Cluster und Korrelationen


Korrelationen

# Daten einlesen
url <- "https://media.githubusercontent.com/media/MuseumofModernArt/collection/master/Artworks.csv"
artworks <- read.csv(url)

# Übersicht über die Daten
colnames(artworks)
table(as.factor(artworks$Classification))

# Daten selektieren
paintings <- artworks[artworks$Classification == "Painting",]
paintings <- paintings[,c("Title", "Artist", "Date", "DateAcquired", "Height..cm.", "Width..cm.")]

#------------------------------------------------

# Zusammenhang Entstehungsdatum und Ankaufdatum
paintings$Date <- gsub(".*?([1-2][0-9]{3}).*", "\\1", paintings$Date)
paintings$Date <- as.numeric(paintings$Date)

paintings$DateAcquired <- gsub(".*?([1-2][0-9]{3}).*", "\\1", paintings$DateAcquired)
paintings$DateAcquired <- as.numeric(paintings$DateAcquired)
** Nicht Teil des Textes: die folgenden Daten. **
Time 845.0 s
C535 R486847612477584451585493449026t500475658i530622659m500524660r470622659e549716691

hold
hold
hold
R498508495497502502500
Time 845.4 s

paintingsDate <- paintings[!is.na(paintings$Date) & !is.na(paintings$DateAcquired),]

# Streudiagramm
plot(paintingsDate$Date, paintingsDate$DateAcquired, main = "Zusammenhang Entstehungsdatum und Ankaufdatum", xlab = "Entstehungsdatum", ylab = "Ankaufdatum")
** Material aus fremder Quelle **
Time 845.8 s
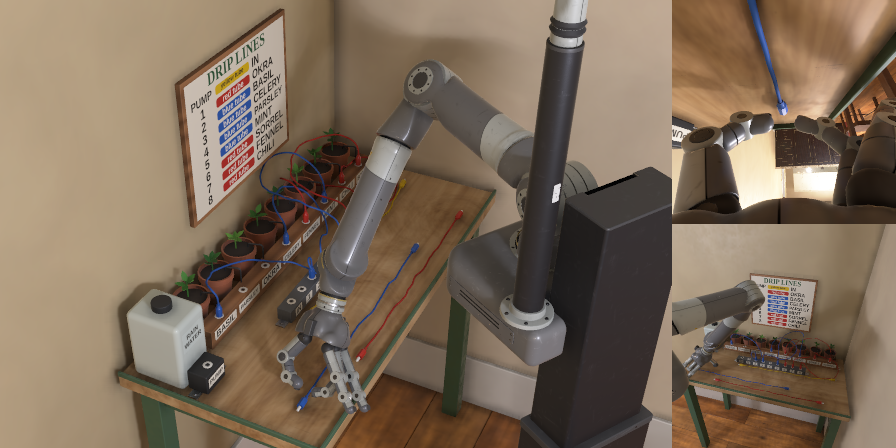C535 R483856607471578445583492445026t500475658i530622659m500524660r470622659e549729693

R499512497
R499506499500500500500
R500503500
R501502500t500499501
# Verteilungen der Variablen
hist(paintingsDate$Date)
boxplot(paintingsDate$Date)
shapiro.test(paintingsDate$Date)

hist(paintingsDate$DateAcquired)
boxplot(paintingsDate$DateAcquired)
shapiro.test(paintingsDate$DateAcquired)

# Korrelation mit Kendalls Tau (Moderater Zusammenhang), da metrische, nicht normalverteilte Variablen
cor(paintingsDate$Date, paintingsDate$DateAcquired, method = "kendall")
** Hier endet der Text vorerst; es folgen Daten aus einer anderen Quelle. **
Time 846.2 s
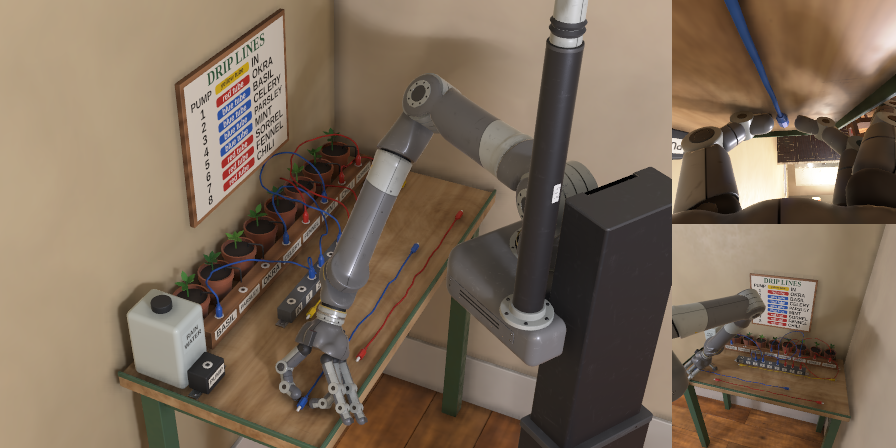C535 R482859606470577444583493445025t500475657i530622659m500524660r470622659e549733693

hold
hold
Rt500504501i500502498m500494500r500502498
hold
#------------------------------------------------

# Zusammenhang Höhe und Breite
paintingsDim <- paintings[!is.na(paintings$Height..cm.) & !is.na(paintings$Width..cm.),]

# Streudiagramm
plot(paintingsDim$Width..cm., paintingsDim$Height..cm., main = "Zusammenhang Breite und Höhe", xlab = "Breite", ylab = "Höhe")
abline(lm(paintingsDim$Height..cm. ~ paintingsDim$Width..cm.), col = "red")

# Ausreißer kennzeichnen
qWidth <- quantile(paintingsDim$Width..cm., 0.75)
iqrWidth <- IQR(paintingsDim$Width..cm.)*1.5
qHeight <- quantile(paintingsDim$Height..cm., 0.75)
iqrHeight <- IQR(paintingsDim$Height..cm.)*1.5

outliers <- paintingsDim[paintingsDim$Width..cm. > (qWidth + iqrWidth) | paintingsDim$Height..cm. > (qHeight + iqrHeight),]
points(outliers$Width..cm., outliers$Height..cm., col = "green")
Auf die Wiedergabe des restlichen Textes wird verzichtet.